While it seems common knowledge how to formulate necessary optimality conditions backed by the famous Pontryagin’s Maximum Principle, the direct derivation from the very general original formulations is not obvious. Sometimes, authors like me1 provide some plausibility like obviously this term has to vanish, refer to other sources that miss the derivation too, or attach the complete book by Pontryagin to a specific formula2.

Table of Contents

The Model

A Unit Pendulum

Consider the pendulum subjected to a potential force that can be adjusted. That is, instead of the gravity

$$ G:= \begin{bmatrix} 0\\ -9.81 \end{bmatrix}, $$

we consider a force field

$$ G:= \begin{bmatrix} g_1 \\ g_2 \end{bmatrix}, $$

with scalar functions $g_1$, $g_2$ of time that can act as a control.

With mass $m$, length $L$, and angle $\theta$ (see the picture below), we define the momentum as

$$ p = mL^2\dot \theta. $$

This gives the Hamiltonian $$ H(\theta, p) = \frac{p^2}{2mL^2} + m \begin{bmatrix} g_1 &g_2 \end{bmatrix} \begin{bmatrix} L \sin \theta \\ -L \cos \theta \end{bmatrix}, $$

or $$ H(\theta, p)= \frac{p^2}{2mL^2} + mg_1 L \sin \theta - mg_2 \cos \theta , $$

and the equations of motion as

$ \begin{aligned} \quad \quad \quad \dot \theta &= \frac{p}{mL^2}, \\\
\dot p &= -mg_1L\cos \theta - mg_2L\sin \theta. \end{aligned} $

Here is a schematic illustration taken from scholarpedia:

pendulum, taken from [scholarpedia](http://www.scholarpedia.org/article/File:Pendulum.png)

Control Setups

With consider two control setups:

Final State Fixed

Fix a time $t_1$, start with

$(\theta(t_0), p(t_0))=(\pi, 0)$, i.e. pendulum standing up-side-down,

and minimize the control effort

$ \mathcal J:= \frac{1}{2}\int_{t_0}^{t_1} g_1^2 + g_2^2 \; dt \to \min $

over all $(g_1, g_2)$ that lead to

$(\theta(t_1), p(t_1))=(0,0)$, i.e. pendulum hanging down.

Final State as Optimization Target

Fix a time $t_1$, start with

$(\theta(t_0), p(t_0))=(\pi, 0)$, i.e. pendulum standing up-side-down,

and find a control that targets

$(\theta(t_1), p(t_1))=(0,0)$, i.e. pendulum hanging down

while also minimizing the control effort:

$ \mathcal J:= \frac{1}{2}(\theta(t_1)^2 + p(t_1)^2) + \frac{1}{2}\int_{t_0}^{t_1} g_1^2 + g_2^2 \; dt \to \min $

The Maximum Principle

Classically, as treated by Pontryagin itself3, one seeks the minimum over all $u=(g_1, g_2)$ that a-priori ensure that $\theta(t_1)=0$ and $p(t_1)=0$. This, in a sense, means that suitable controls are known and that the optimization looks for those with the least magnitude.
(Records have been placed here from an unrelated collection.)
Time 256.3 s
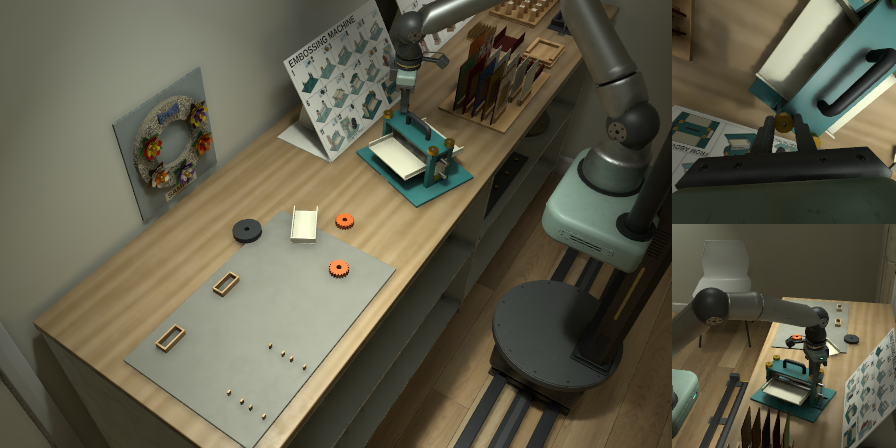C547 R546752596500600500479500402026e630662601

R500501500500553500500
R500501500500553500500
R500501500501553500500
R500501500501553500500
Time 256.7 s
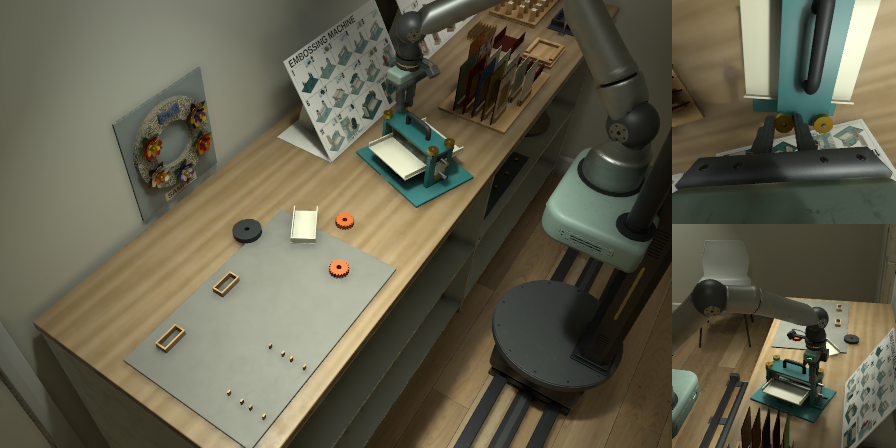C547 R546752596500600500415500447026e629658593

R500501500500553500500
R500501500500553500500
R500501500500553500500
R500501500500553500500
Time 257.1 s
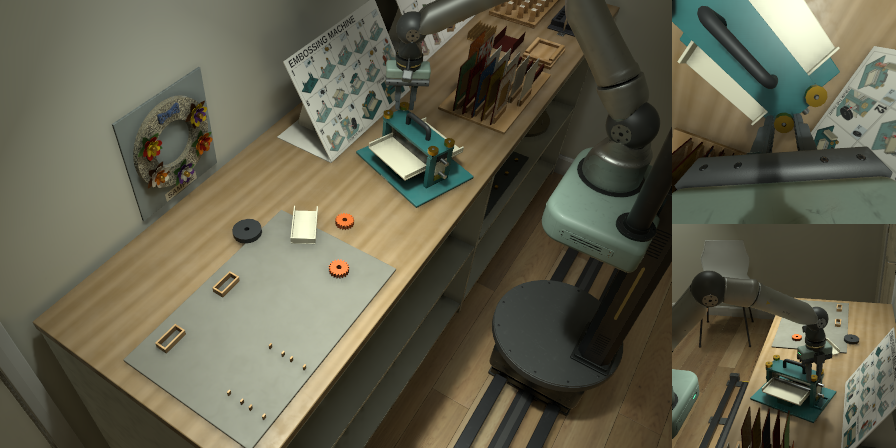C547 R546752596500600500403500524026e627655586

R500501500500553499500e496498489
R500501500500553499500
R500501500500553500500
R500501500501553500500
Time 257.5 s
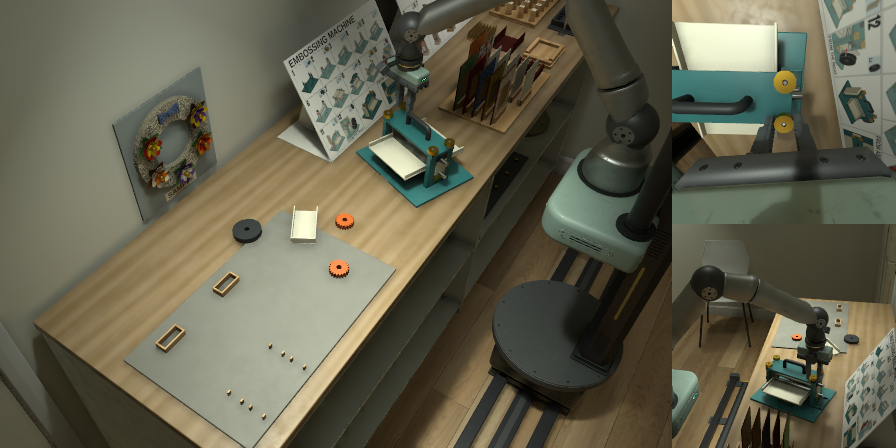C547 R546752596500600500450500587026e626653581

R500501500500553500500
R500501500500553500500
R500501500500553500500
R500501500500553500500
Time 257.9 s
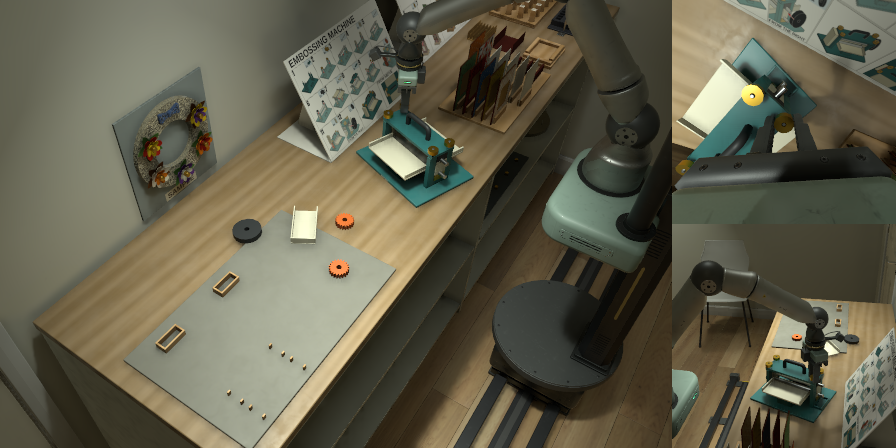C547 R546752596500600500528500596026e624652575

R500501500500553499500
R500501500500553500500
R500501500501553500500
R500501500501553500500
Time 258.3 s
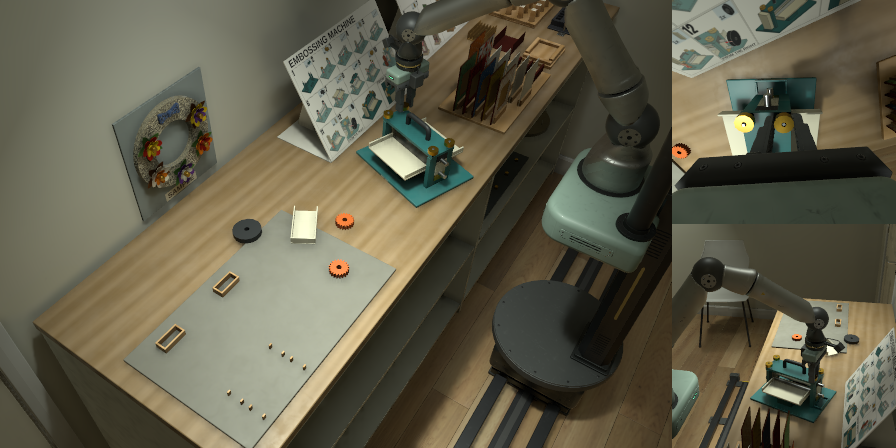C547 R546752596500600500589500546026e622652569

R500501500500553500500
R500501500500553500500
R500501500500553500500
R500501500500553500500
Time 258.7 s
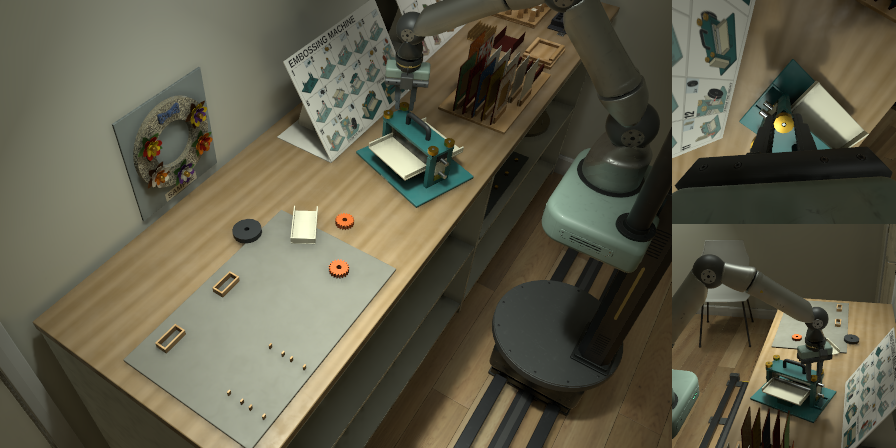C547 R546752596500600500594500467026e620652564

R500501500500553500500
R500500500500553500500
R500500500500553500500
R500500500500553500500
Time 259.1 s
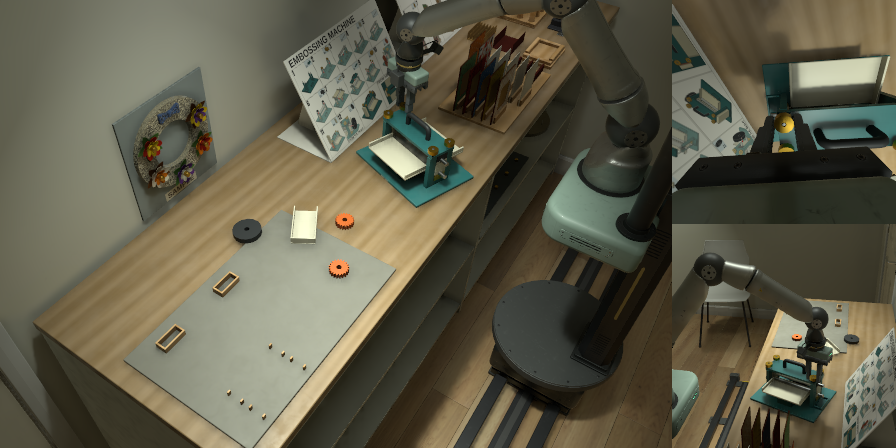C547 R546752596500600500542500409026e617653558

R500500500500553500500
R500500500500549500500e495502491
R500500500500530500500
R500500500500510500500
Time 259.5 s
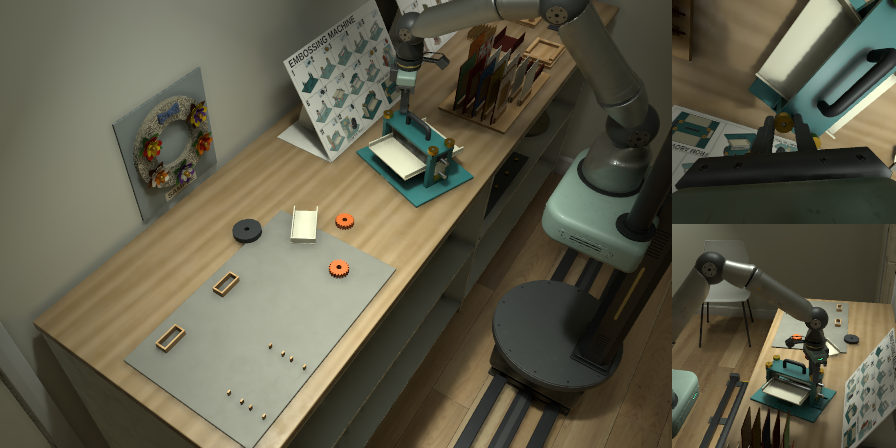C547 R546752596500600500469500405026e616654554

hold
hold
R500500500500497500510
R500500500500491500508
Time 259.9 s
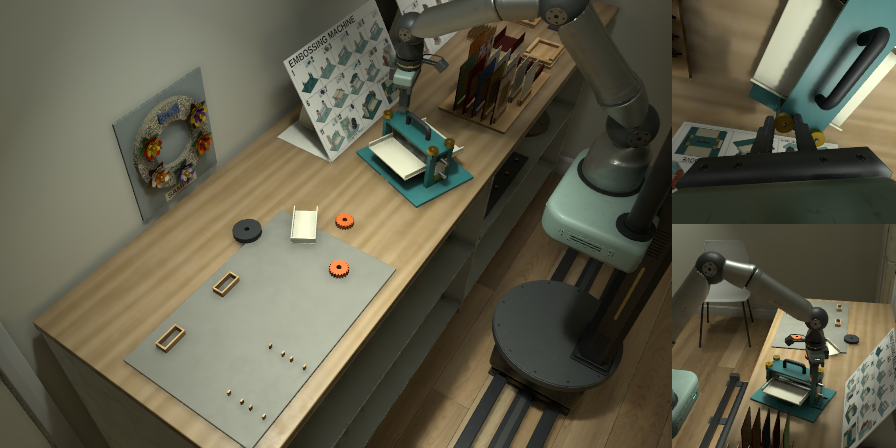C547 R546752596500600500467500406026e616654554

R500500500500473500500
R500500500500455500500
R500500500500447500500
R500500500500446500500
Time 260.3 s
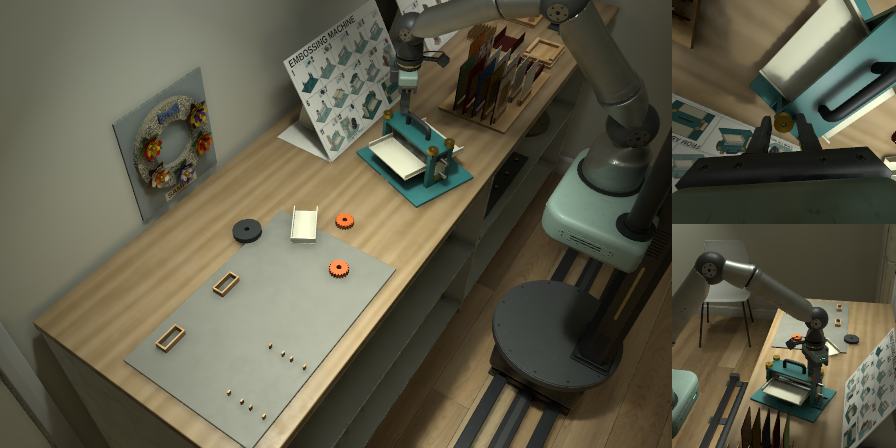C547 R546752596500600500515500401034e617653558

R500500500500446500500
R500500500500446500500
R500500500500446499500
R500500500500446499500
For people like me, that use optimization because they don’t know a control, this seems not very feasible. But Pontryagin has the answer for that too:

Maximum Principle with Variable Endpoints

One can (partially) abandon the end conditions, see Chapter I.7 in Pontryagin’s book. Similarly, one can abandon the initial conditions which, again, seems odd from an application point of view. Also, simply omitting the end conditions will lead to trivial solutions. Certainly, we need to include them in the optimization. Which leads to the Wikipedia case.

The Wikipedia Case

Commonly used and illustrated on wikipedia:Pontryagin’s maximum principle – the form that leaves the controls free but penalizes the endpoint. Now, let me show how this form derives from Pontryagin’s book.

Connecting Wikipedia and Pontryagin

The derivation of the Wikipedia formulas from the Maximum Principle with Variable Endpoints goes as follows:

  1. Transform (see, e.g., Enc. of Math.: Bolza problem) the problem from Mayer form to Lagrange form.

  2. Put the resulting system into the form of Pontryagin.

  3. Apply the maximum principle with completely free endpoints.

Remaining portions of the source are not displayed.